Bitcoin (BTC) Price Analysis
BTC has had a bumpy year, rising to an all-time high in January and hitting multi-month lows in March. The flagship cryptocurrency is down almost 25% from its all-time high and fell to a four-month low on March 11. BTC is facing several challenges that have kept price action muted. Institutional investors have adopted a risk aversion approach as recession fears loom, and Trump’s tariff policies have also shrouded the market in a cloak of uncertainty. Investors were also disappointed by the lack of fresh BTC purchases for the strategic reserve, impacting investor sentiment. BTC registered a slight bounce after inflation data offered some relief and optimism. However, the optimism did not last, with the price dropping back to $82,000 as the day progressed.
Spot Bitcoin ETFs are under significant pressure as outflows gather pace. While they registered some days of net positive inflows, they were smaller in volume compared to heavy outflows. Spot Bitcoin ETFs registered their largest single-day outflow ever, with institutional investors pulling out $1 billion, indicating a clear risk-off sentiment. However, despite the outflows, BlackRock’s IBIT remains the dominant ETF with 568,000 BTC, followed by Fidelity’s FBTC (197,500 BTC) and Grayscale’s GBTC (196,000 BTC).
A technical analysis by CryptoCon suggests that BTC’s sharp pullback from its all-time high could mean it has reached a local bottom or run the risk of a deeper correction. The analyst stated the flagship cryptocurrency had reached historically low RSI Bollinger Band levels.
“Bitcoin has now made a full return to critically low RSI Bollinger Band % levels, and it doesn't like to stay there for long. This comes after the completion of phase 4, the ATH break like January 2013, December 2016, and November 2020. What we're seeing now is looking just like March 2017! Likely not a coincidence that it's the same month. Phase 5 (the cycle top) was still 9 months away then, now has all the same characteristics of every local low we've seen this cycle.”

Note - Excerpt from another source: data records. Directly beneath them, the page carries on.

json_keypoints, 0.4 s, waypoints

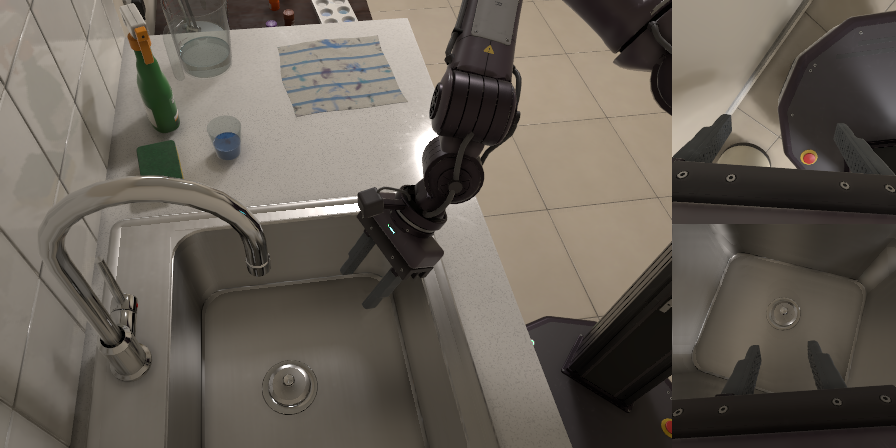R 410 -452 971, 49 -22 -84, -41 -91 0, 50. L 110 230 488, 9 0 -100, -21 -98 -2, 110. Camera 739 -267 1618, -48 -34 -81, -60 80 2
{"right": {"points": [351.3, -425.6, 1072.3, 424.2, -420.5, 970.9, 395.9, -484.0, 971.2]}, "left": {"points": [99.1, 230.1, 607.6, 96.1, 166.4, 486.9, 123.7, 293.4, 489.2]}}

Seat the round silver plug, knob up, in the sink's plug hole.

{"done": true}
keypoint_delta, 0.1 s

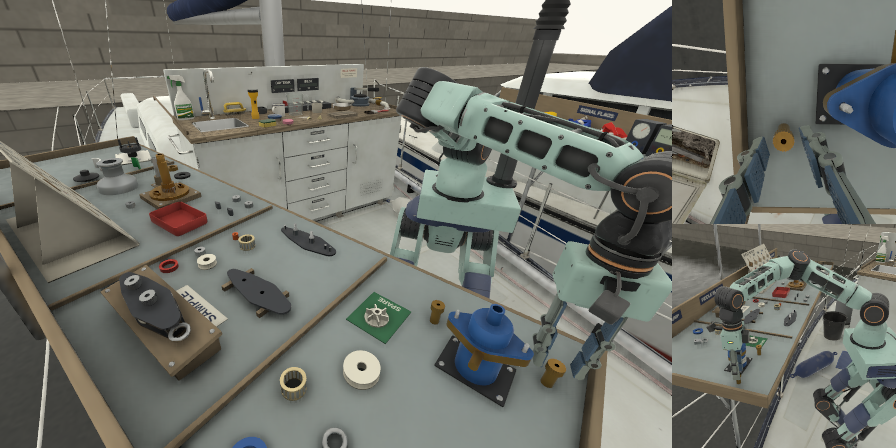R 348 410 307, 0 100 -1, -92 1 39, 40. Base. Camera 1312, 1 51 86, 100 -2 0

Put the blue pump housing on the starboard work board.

BTC made a strong recovery after plunging to an intraday low of $81,500 on Tuesday, rising 1.27% to $87,316. Buyers retained control on Wednesday as BTC rose nearly 4% to reclaim $90,000 and settle at $90,639. However, selling pressure returned on Thursday, and BTC registered a marginal drop, slipping below $90,000 and settling at $89,597. Bearish sentiment intensified on Friday, and BTC fell 3.53% to settle at $86,781. Price action remained bearish over the weekend, dropping 0.59% on Saturday. BTC plunged below the 200-day SMA and $80,000 on Sunday, falling to an intraday low of $79,987 before recovering to settle at $80,736, a drop of over 6%.
Source: TradingView
Buyers attempted a recovery on Monday as BTC reached an intraday high of $84,075. However, it could not stay at this level and dropped nearly 3%, slipping below $80,000 and settling at $78,620. Sellers drove the price to an intraday low of $76,635 as selling pressure intensified. BTC recovered from this level to register an increase of 5.50%, reclaim $80,000 and settle at $82,945. Buyers retained control on Wednesday as the price rose to $83,709. However, it lost momentum after reaching this level and dropped over 3% on Thursday to settle at $81,136. The current session sees BTC up nearly 3% and trading around $83,300 as it looks to move past the 200-day SMA. Buyers will look to retain control and push BTC above the 200-day SMA and $85,000. On the other hand, sellers will look to push BTC below $80,000. A break below this level could see the price drop to $75,000.
Disclaimer: This article is provided for informational purposes only. It is not offered or intended to be used as legal, tax, investment, financial, or other advice.